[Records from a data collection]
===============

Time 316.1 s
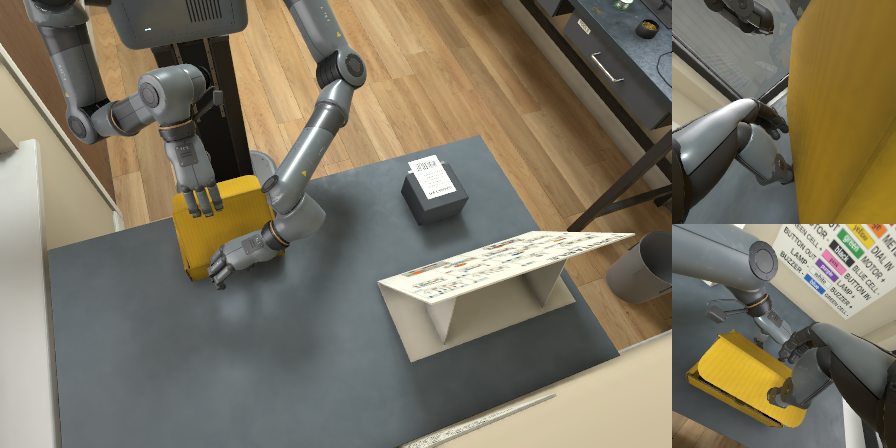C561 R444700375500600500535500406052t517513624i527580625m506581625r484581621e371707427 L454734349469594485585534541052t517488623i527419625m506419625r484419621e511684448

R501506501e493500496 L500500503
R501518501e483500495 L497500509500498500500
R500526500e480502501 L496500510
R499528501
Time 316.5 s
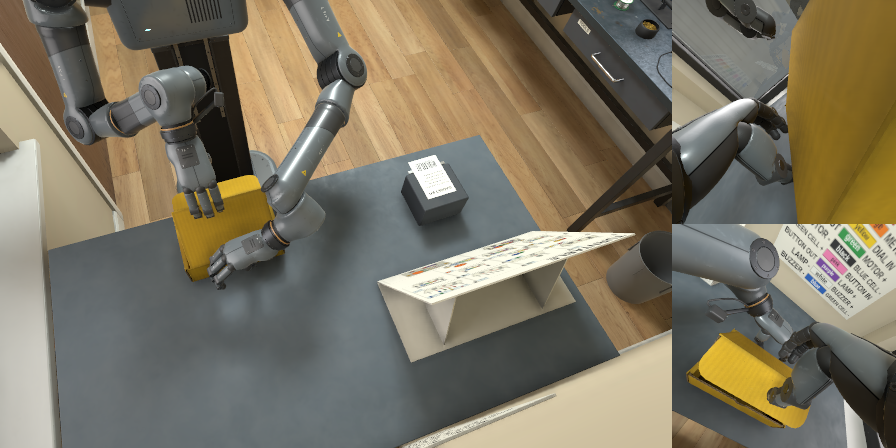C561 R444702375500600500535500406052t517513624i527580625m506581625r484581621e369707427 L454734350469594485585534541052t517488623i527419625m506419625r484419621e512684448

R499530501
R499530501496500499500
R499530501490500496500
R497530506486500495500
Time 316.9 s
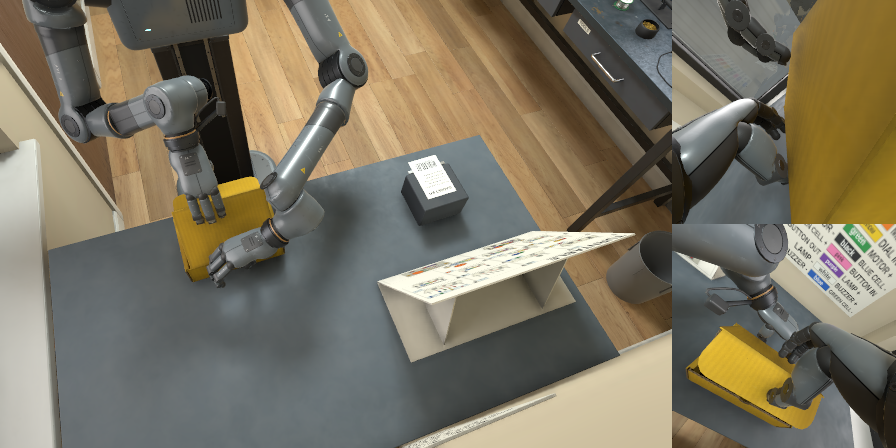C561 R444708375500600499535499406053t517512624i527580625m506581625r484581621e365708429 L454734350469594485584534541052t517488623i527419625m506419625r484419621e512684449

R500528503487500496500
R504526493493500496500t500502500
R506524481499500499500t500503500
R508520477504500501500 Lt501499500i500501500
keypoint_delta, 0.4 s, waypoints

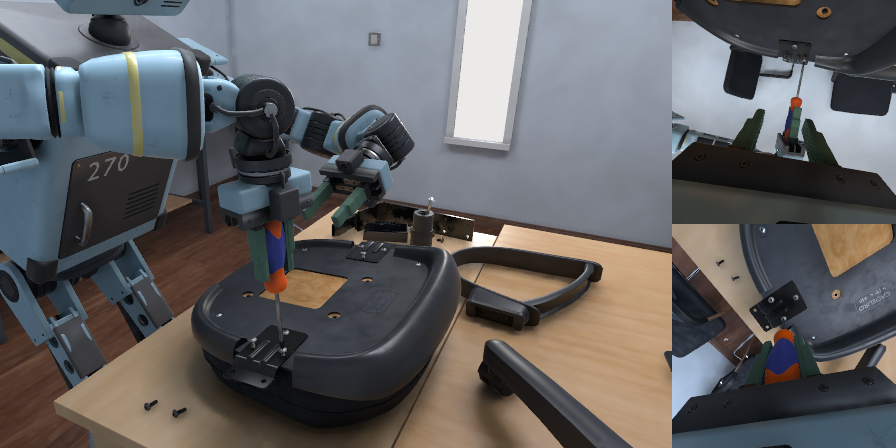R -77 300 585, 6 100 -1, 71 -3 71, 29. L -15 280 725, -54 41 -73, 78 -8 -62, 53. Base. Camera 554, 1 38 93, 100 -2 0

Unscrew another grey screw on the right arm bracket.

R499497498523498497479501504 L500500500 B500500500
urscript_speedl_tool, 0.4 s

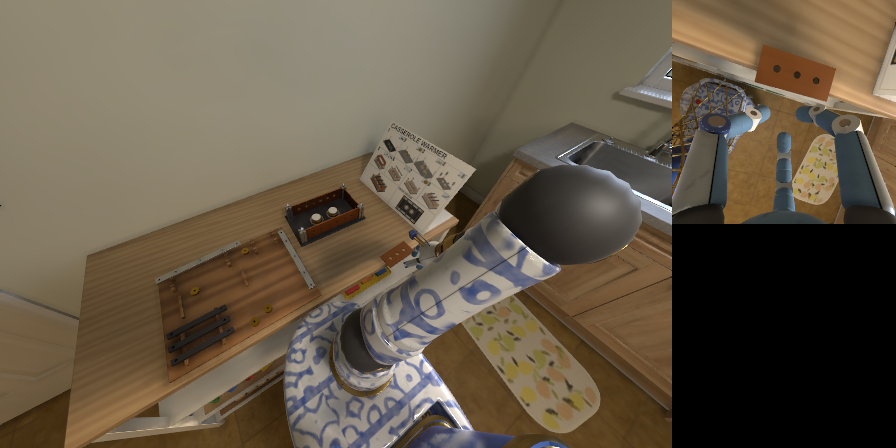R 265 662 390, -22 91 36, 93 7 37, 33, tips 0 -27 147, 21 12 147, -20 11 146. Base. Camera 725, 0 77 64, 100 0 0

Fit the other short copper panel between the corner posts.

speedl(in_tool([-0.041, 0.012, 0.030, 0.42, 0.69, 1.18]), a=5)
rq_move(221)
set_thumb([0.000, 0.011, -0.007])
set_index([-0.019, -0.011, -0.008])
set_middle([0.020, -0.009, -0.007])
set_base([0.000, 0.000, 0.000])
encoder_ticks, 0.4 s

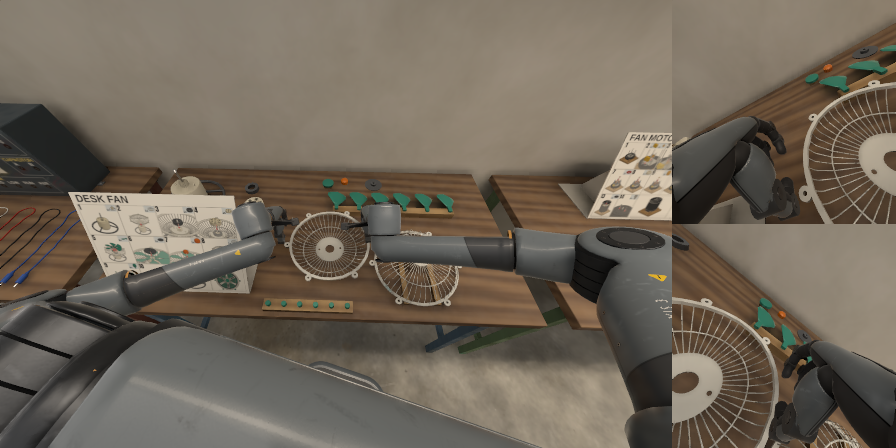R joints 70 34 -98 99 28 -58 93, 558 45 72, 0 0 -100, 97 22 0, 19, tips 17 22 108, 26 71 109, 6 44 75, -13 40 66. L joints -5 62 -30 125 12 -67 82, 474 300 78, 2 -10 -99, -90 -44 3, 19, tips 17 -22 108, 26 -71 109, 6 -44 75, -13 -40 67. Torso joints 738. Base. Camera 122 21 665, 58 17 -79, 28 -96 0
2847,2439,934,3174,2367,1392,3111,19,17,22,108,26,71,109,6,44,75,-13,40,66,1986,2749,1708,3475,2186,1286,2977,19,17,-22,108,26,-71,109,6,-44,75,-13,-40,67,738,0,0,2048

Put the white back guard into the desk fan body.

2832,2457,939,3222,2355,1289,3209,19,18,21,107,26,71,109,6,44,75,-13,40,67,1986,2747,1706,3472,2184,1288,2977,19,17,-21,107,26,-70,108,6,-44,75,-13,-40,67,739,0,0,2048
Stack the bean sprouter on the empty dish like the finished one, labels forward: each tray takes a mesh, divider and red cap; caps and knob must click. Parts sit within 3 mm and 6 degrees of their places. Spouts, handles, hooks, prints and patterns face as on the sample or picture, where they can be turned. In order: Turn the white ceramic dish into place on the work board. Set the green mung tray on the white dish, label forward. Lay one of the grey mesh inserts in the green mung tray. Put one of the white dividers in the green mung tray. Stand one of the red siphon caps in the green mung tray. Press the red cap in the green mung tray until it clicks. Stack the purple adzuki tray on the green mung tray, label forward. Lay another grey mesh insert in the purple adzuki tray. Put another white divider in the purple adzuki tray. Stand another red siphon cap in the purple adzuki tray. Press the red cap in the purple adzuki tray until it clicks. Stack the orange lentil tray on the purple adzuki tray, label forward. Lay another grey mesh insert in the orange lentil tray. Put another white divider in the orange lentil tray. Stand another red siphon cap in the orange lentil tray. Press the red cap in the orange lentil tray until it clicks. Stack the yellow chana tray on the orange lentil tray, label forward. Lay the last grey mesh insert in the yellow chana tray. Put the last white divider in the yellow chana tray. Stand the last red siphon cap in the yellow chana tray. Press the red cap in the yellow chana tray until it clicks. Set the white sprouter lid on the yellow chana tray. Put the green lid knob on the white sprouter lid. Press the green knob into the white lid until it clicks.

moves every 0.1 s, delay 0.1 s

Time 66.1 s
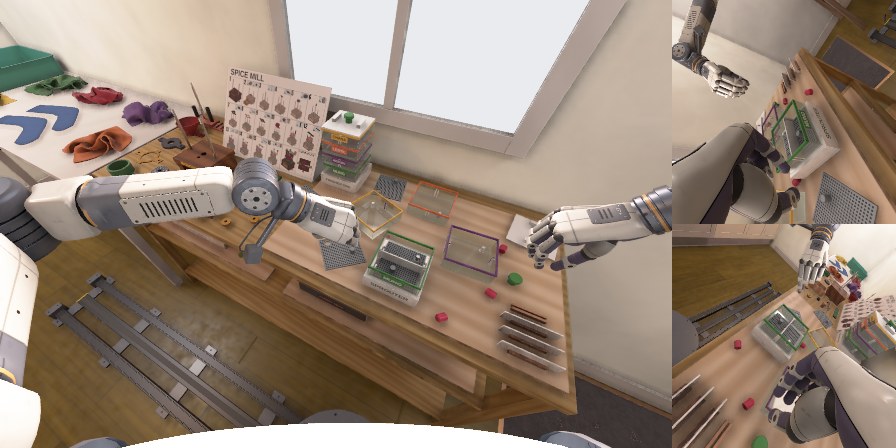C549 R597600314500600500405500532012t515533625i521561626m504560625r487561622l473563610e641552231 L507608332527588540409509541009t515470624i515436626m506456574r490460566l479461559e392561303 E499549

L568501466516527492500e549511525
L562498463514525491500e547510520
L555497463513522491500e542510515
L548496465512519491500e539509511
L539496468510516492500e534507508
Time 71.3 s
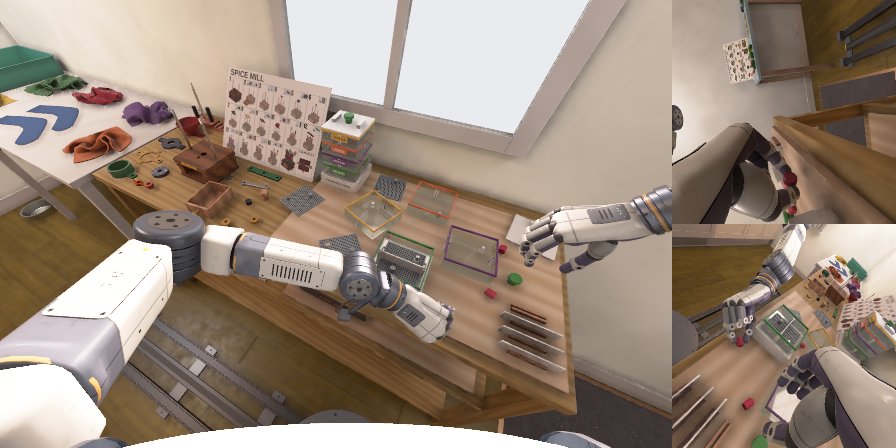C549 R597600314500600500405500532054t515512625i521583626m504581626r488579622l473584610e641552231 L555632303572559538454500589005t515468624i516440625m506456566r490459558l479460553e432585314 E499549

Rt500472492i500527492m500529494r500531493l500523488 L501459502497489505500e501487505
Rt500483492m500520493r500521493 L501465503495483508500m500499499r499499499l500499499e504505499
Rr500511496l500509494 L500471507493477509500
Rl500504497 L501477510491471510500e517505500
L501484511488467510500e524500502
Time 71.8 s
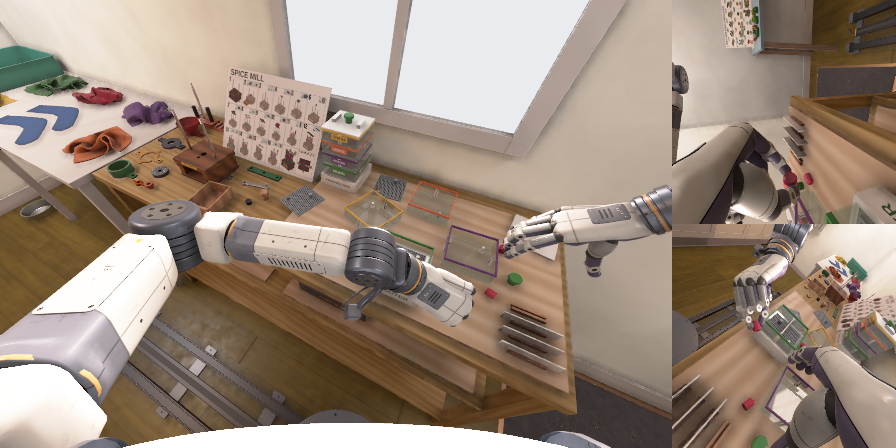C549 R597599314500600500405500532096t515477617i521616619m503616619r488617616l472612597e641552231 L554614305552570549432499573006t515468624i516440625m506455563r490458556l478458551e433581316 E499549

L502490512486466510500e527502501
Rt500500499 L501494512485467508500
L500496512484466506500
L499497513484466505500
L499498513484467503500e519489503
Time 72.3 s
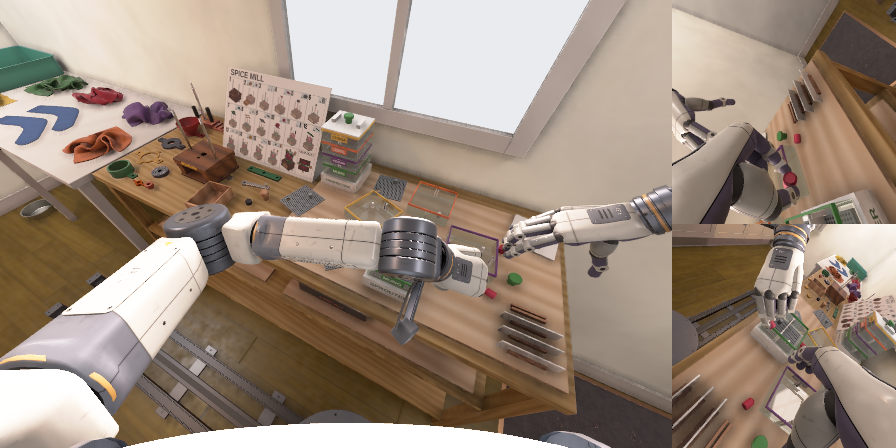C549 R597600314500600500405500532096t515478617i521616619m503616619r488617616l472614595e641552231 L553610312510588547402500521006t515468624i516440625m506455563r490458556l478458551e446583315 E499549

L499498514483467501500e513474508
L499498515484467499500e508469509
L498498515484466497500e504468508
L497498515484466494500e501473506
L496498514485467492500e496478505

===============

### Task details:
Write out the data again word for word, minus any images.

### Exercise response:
Time 316.1 s
C561 R444700375500600500535500406052t517513624i527580625m506581625r484581621e371707427 L454734349469594485585534541052t517488623i527419625m506419625r484419621e511684448

R501506501e493500496 L500500503
R501518501e483500495 L497500509500498500500
R500526500e480502501 L496500510
R499528501
Time 316.5 s
C561 R444702375500600500535500406052t517513624i527580625m506581625r484581621e369707427 L454734350469594485585534541052t517488623i527419625m506419625r484419621e512684448

R499530501
R499530501496500499500
R499530501490500496500
R497530506486500495500
Time 316.9 s
C561 R444708375500600499535499406053t517512624i527580625m506581625r484581621e365708429 L454734350469594485584534541052t517488623i527419625m506419625r484419621e512684449

R500528503487500496500
R504526493493500496500t500502500
R506524481499500499500t500503500
R508520477504500501500 Lt501499500i500501500
keypoint_delta, 0.4 s, waypoints

R -77 300 585, 6 100 -1, 71 -3 71, 29. L -15 280 725, -54 41 -73, 78 -8 -62, 53. Base. Camera 554, 1 38 93, 100 -2 0

Unscrew another grey screw on the right arm bracket.

R499497498523498497479501504 L500500500 B500500500
urscript_speedl_tool, 0.4 s

R 265 662 390, -22 91 36, 93 7 37, 33, tips 0 -27 147, 21 12 147, -20 11 146. Base. Camera 725, 0 77 64, 100 0 0

Fit the other short copper panel between the corner posts.

speedl(in_tool([-0.041, 0.012, 0.030, 0.42, 0.69, 1.18]), a=5)
rq_move(221)
set_thumb([0.000, 0.011, -0.007])
set_index([-0.019, -0.011, -0.008])
set_middle([0.020, -0.009, -0.007])
set_base([0.000, 0.000, 0.000])
encoder_ticks, 0.4 s

R joints 70 34 -98 99 28 -58 93, 558 45 72, 0 0 -100, 97 22 0, 19, tips 17 22 108, 26 71 109, 6 44 75, -13 40 66. L joints -5 62 -30 125 12 -67 82, 474 300 78, 2 -10 -99, -90 -44 3, 19, tips 17 -22 108, 26 -71 109, 6 -44 75, -13 -40 67. Torso joints 738. Base. Camera 122 21 665, 58 17 -79, 28 -96 0
2847,2439,934,3174,2367,1392,3111,19,17,22,108,26,71,109,6,44,75,-13,40,66,1986,2749,1708,3475,2186,1286,2977,19,17,-22,108,26,-71,109,6,-44,75,-13,-40,67,738,0,0,2048

Put the white back guard into the desk fan body.

2832,2457,939,3222,2355,1289,3209,19,18,21,107,26,71,109,6,44,75,-13,40,67,1986,2747,1706,3472,2184,1288,2977,19,17,-21,107,26,-70,108,6,-44,75,-13,-40,67,739,0,0,2048
Stack the bean sprouter on the empty dish like the finished one, labels forward: each tray takes a mesh, divider and red cap; caps and knob must click. Parts sit within 3 mm and 6 degrees of their places. Spouts, handles, hooks, prints and patterns face as on the sample or picture, where they can be turned. In order: Turn the white ceramic dish into place on the work board. Set the green mung tray on the white dish, label forward. Lay one of the grey mesh inserts in the green mung tray. Put one of the white dividers in the green mung tray. Stand one of the red siphon caps in the green mung tray. Press the red cap in the green mung tray until it clicks. Stack the purple adzuki tray on the green mung tray, label forward. Lay another grey mesh insert in the purple adzuki tray. Put another white divider in the purple adzuki tray. Stand another red siphon cap in the purple adzuki tray. Press the red cap in the purple adzuki tray until it clicks. Stack the orange lentil tray on the purple adzuki tray, label forward. Lay another grey mesh insert in the orange lentil tray. Put another white divider in the orange lentil tray. Stand another red siphon cap in the orange lentil tray. Press the red cap in the orange lentil tray until it clicks. Stack the yellow chana tray on the orange lentil tray, label forward. Lay the last grey mesh insert in the yellow chana tray. Put the last white divider in the yellow chana tray. Stand the last red siphon cap in the yellow chana tray. Press the red cap in the yellow chana tray until it clicks. Set the white sprouter lid on the yellow chana tray. Put the green lid knob on the white sprouter lid. Press the green knob into the white lid until it clicks.

moves every 0.1 s, delay 0.1 s

Time 66.1 s
C549 R597600314500600500405500532012t515533625i521561626m504560625r487561622l473563610e641552231 L507608332527588540409509541009t515470624i515436626m506456574r490460566l479461559e392561303 E499549

L568501466516527492500e549511525
L562498463514525491500e547510520
L555497463513522491500e542510515
L548496465512519491500e539509511
L539496468510516492500e534507508
Time 71.3 s
C549 R597600314500600500405500532054t515512625i521583626m504581626r488579622l473584610e641552231 L555632303572559538454500589005t515468624i516440625m506456566r490459558l479460553e432585314 E499549

Rt500472492i500527492m500529494r500531493l500523488 L501459502497489505500e501487505
Rt500483492m500520493r500521493 L501465503495483508500m500499499r499499499l500499499e504505499
Rr500511496l500509494 L500471507493477509500
Rl500504497 L501477510491471510500e517505500
L501484511488467510500e524500502
Time 71.8 s
C549 R597599314500600500405500532096t515477617i521616619m503616619r488617616l472612597e641552231 L554614305552570549432499573006t515468624i516440625m506455563r490458556l478458551e433581316 E499549

L502490512486466510500e527502501
Rt500500499 L501494512485467508500
L500496512484466506500
L499497513484466505500
L499498513484467503500e519489503
Time 72.3 s
C549 R597600314500600500405500532096t515478617i521616619m503616619r488617616l472614595e641552231 L553610312510588547402500521006t515468624i516440625m506455563r490458556l478458551e446583315 E499549

L499498514483467501500e513474508
L499498515484467499500e508469509
L498498515484466497500e504468508
L497498515484466494500e501473506
L496498514485467492500e496478505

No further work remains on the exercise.